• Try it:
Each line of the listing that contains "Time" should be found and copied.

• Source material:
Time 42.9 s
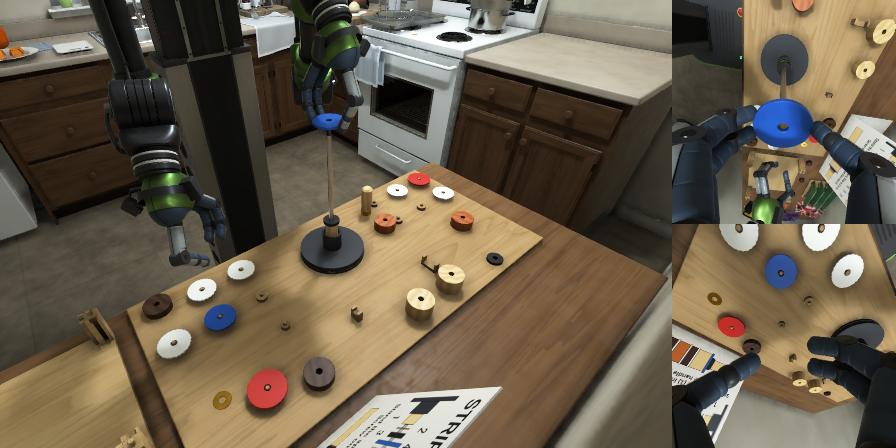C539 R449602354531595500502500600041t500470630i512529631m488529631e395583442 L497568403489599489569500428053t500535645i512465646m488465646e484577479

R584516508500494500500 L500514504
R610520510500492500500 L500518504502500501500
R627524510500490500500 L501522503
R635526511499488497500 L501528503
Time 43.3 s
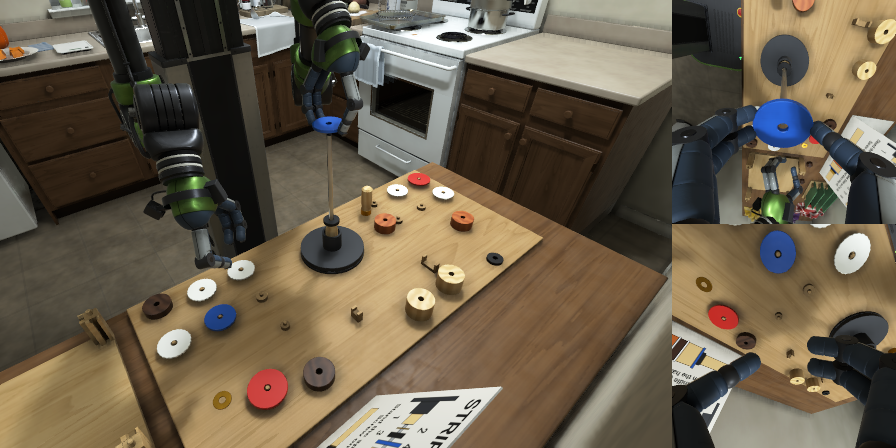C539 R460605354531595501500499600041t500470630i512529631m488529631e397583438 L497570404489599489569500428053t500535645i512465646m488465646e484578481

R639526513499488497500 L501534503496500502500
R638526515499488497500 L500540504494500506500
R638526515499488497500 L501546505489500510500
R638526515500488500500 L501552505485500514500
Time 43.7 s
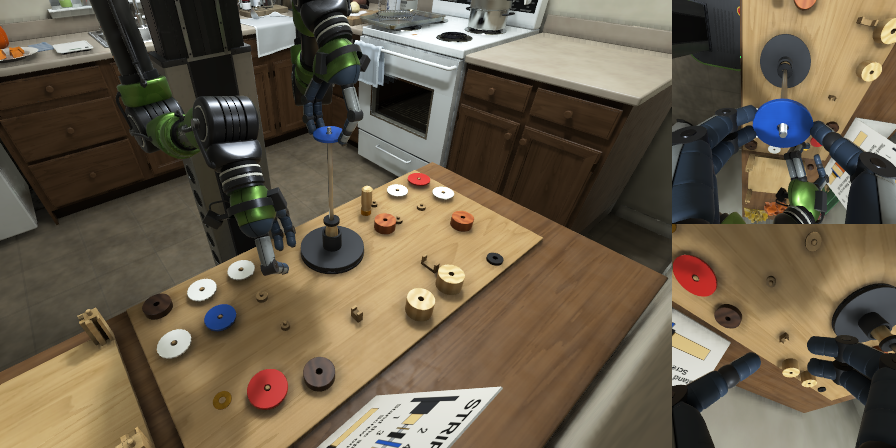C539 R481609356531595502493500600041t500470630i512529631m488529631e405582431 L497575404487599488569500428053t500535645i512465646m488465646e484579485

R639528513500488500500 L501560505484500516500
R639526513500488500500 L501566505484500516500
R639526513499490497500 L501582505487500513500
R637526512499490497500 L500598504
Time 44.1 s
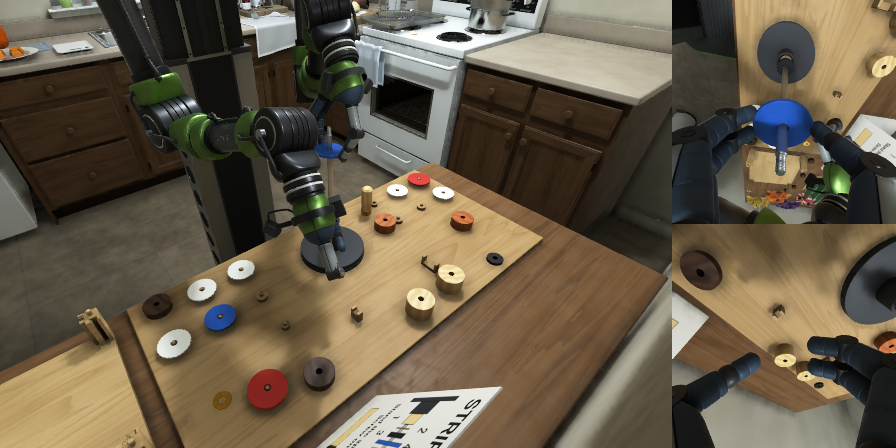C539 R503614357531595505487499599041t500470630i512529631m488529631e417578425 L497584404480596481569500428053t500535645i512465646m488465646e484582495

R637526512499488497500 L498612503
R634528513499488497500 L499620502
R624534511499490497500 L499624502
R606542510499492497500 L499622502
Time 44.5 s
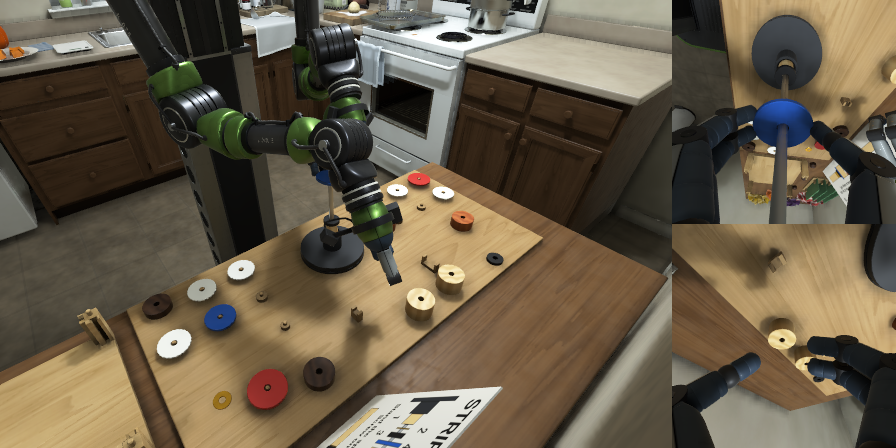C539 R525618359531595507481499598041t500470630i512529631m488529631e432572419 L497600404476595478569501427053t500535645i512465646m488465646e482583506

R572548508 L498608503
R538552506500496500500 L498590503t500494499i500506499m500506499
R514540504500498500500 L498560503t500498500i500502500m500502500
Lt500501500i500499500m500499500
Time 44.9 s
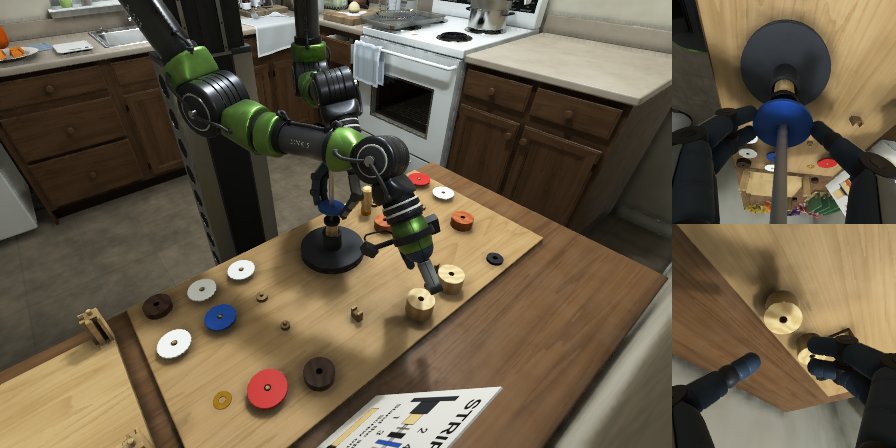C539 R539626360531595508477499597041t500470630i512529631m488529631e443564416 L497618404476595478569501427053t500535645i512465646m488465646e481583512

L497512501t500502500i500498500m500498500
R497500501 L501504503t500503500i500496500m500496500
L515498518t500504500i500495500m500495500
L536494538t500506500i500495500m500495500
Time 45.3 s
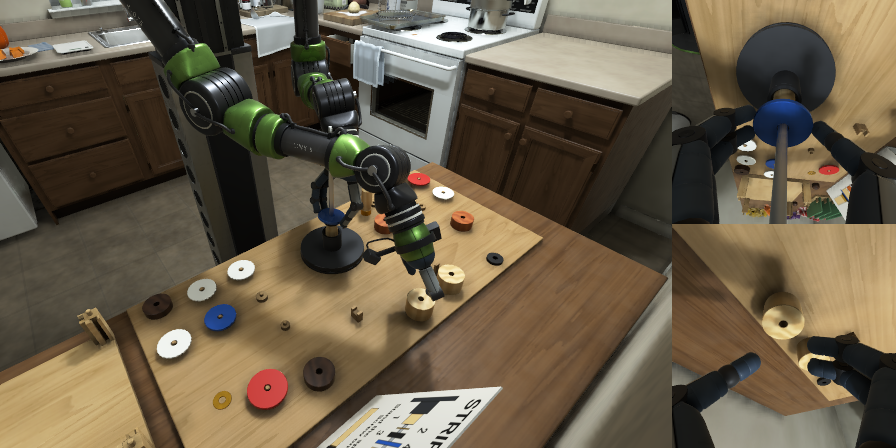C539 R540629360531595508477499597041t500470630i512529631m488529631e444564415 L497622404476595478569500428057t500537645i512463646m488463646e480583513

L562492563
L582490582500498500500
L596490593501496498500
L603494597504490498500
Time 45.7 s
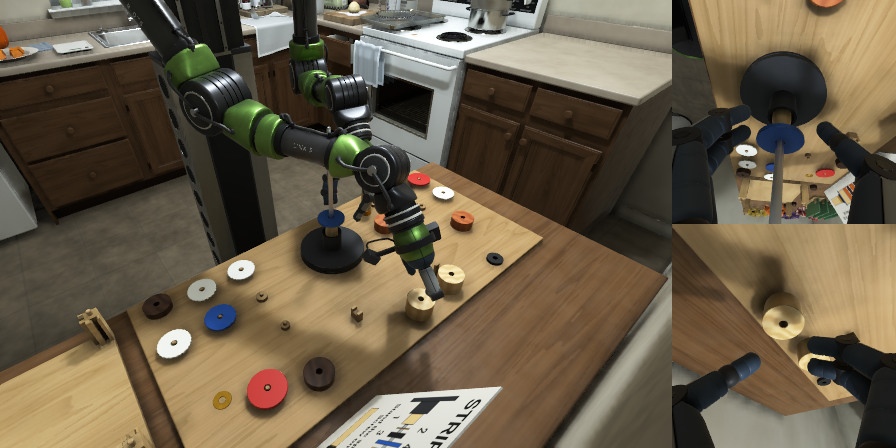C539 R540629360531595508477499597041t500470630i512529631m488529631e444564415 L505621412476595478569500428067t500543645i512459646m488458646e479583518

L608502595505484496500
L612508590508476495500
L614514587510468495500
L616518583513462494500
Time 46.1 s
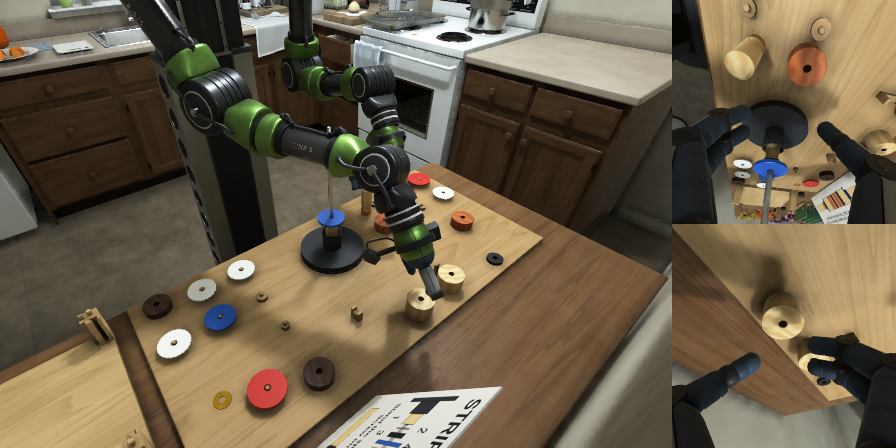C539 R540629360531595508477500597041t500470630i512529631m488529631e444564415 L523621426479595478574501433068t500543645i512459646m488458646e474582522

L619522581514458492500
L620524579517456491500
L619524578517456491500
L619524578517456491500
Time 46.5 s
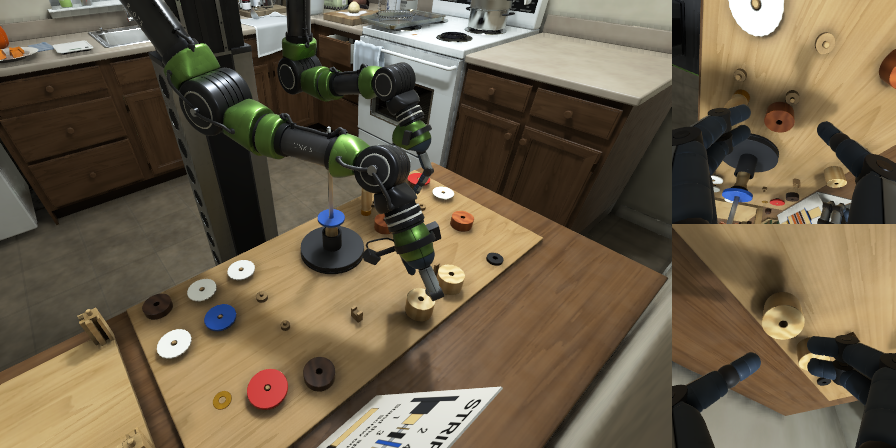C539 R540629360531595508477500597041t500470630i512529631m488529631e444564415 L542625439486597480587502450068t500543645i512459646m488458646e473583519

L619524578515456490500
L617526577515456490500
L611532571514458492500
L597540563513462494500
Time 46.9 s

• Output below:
Time 42.9 s
Time 43.3 s
Time 43.7 s
Time 44.1 s
Time 44.5 s
Time 44.9 s
Time 45.3 s
Time 45.7 s
Time 46.1 s
Time 46.5 s
Time 46.9 s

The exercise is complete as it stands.